SELECT order_id, customer_id, order_date, order_value, 'online' AS channel
FROM online_orders
WHERE order_date >= '2026-04-01'

UNION ALL  -- Use UNION if you need deduplication; UNION ALL is faster

SELECT bill_no, customer_id, bill_date, bill_value, 'offline' AS channel
FROM pos_transactions
WHERE bill_date >= '2026-04-01'
ORDER BY order_date;

17. Subquery vs JOIN Performance

A subquery in WHERE often performs differently from a JOIN to the same data. For large tables in MySQL, prefer EXISTS over IN with subqueries:

-- Often faster on large tables than IN (subquery)
SELECT c.customer_id, c.customer_name
FROM customers c
WHERE EXISTS (
  SELECT 1 FROM orders o
  WHERE o.customer_id = c.customer_id
    AND o.order_date >= '2026-01-01'
);

18–20: Advanced Aggregation and Query Optimisation

18. GROUP BY with ROLLUP for Subtotals

Sales analysis by region and district with automatic subtotals — useful for MIS reports sent to Kerala-based FMCG distributors:

SELECT
  COALESCE(region, 'ALL REGIONS') AS region,
  COALESCE(district, 'ALL DISTRICTS') AS district,
  SUM(sales_value) AS total_sales
FROM distributor_sales
WHERE fy_year = 2026
GROUP BY ROLLUP(region, district)
ORDER BY region, district;

ROLLUP produces subtotal rows automatically — you get a row for each district, a row for each region total, and a grand total row, all in a single query.

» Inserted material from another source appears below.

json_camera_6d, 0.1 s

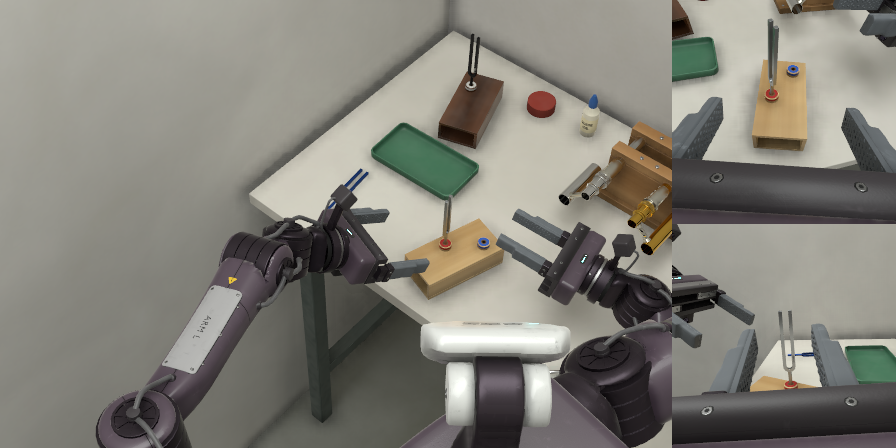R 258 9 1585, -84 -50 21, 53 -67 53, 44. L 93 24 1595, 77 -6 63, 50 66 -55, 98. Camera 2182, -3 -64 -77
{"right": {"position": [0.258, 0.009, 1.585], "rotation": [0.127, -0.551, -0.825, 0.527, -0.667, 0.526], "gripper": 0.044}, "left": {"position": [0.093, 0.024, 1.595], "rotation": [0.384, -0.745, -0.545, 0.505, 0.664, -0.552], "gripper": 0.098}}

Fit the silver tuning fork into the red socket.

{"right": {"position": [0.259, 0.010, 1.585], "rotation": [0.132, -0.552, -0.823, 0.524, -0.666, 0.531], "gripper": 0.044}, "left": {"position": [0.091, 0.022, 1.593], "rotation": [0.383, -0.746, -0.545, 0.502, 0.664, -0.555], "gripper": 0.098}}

19. PIVOT Pattern Using Conditional Aggregation

Turn rows into columns — monthly revenue by product category, formatted for pivot-style reporting:

SELECT
  product_category,
  SUM(CASE WHEN MONTH(order_date) = 4  THEN order_value ELSE 0 END) AS Apr,
  SUM(CASE WHEN MONTH(order_date) = 5  THEN order_value ELSE 0 END) AS May,
  SUM(CASE WHEN MONTH(order_date) = 6  THEN order_value ELSE 0 END) AS Jun,
  SUM(CASE WHEN MONTH(order_date) = 7  THEN order_value ELSE 0 END) AS Jul,
  SUM(CASE WHEN MONTH(order_date) = 8  THEN order_value ELSE 0 END) AS Aug,
  SUM(CASE WHEN MONTH(order_date) = 9  THEN order_value ELSE 0 END) AS Sep
FROM orders
WHERE order_date BETWEEN '2026-04-01' AND '2026-09-30'
GROUP BY product_category;

20. EXPLAIN PLAN for Query Optimisation

When a dashboard query is slow, the first step is understanding what the database engine is actually doing:

EXPLAIN SELECT
  c.customer_id,
  c.customer_name,
  SUM(o.order_value) AS lifetime_value
FROM customers c
JOIN orders o ON c.customer_id = o.customer_id
WHERE o.order_date >= '2025-01-01'
GROUP BY c.customer_id, c.customer_name
HAVING SUM(o.order_value) > 50000;

Look for "Full Table Scan" or "Using temporary; Using filesort" in the EXPLAIN output — these indicate missing indexes. For the query above, an index on orders(customer_id, order_date) will typically reduce execution time by an order of magnitude on tables with millions of rows.

An e-commerce funnel analysis at a Kochi company that takes 40 seconds to run often drops to under 2 seconds after adding a composite index on the join and filter columns. Always check EXPLAIN before adding an index — sometimes the query plan reveals a structural issue that an index alone cannot fix.

Frequently Asked Questions

What is the difference between RANK and DENSE_RANK in SQL?

RANK assigns the same rank to tied rows and then skips numbers — two rows tied at rank 2 are both ranked 2, and the next row is ranked 4. DENSE_RANK also assigns the same rank to ties but does not skip numbers — the next row after two tied rank-2 rows receives rank 3. For sales leaderboards where multiple representatives might hit the same revenue, DENSE_RANK gives cleaner results because rank numbers stay consecutive.

How do I calculate Indian fiscal year (April–March) groupings in SQL?

Use a CASE WHEN to shift months: when the month is April (4) or later, use the calendar year as the fiscal year; otherwise subtract 1. A January 2026 transaction belongs to FY2025, while an April 2026 transaction belongs to FY2026. Wrap this in a CTE for reuse across multiple aggregations in the same query.

When should I use a CTE instead of a subquery in SQL?

Use a CTE when you need to reference the same intermediate result more than once, when the logic has more than two levels of nesting, or when you want to make the query readable for the next analyst who inherits it. Use a subquery for simple one-off filters where creating a named reference adds no clarity. In PostgreSQL and BigQuery, the query optimiser treats them differently — profile both if performance matters on large datasets.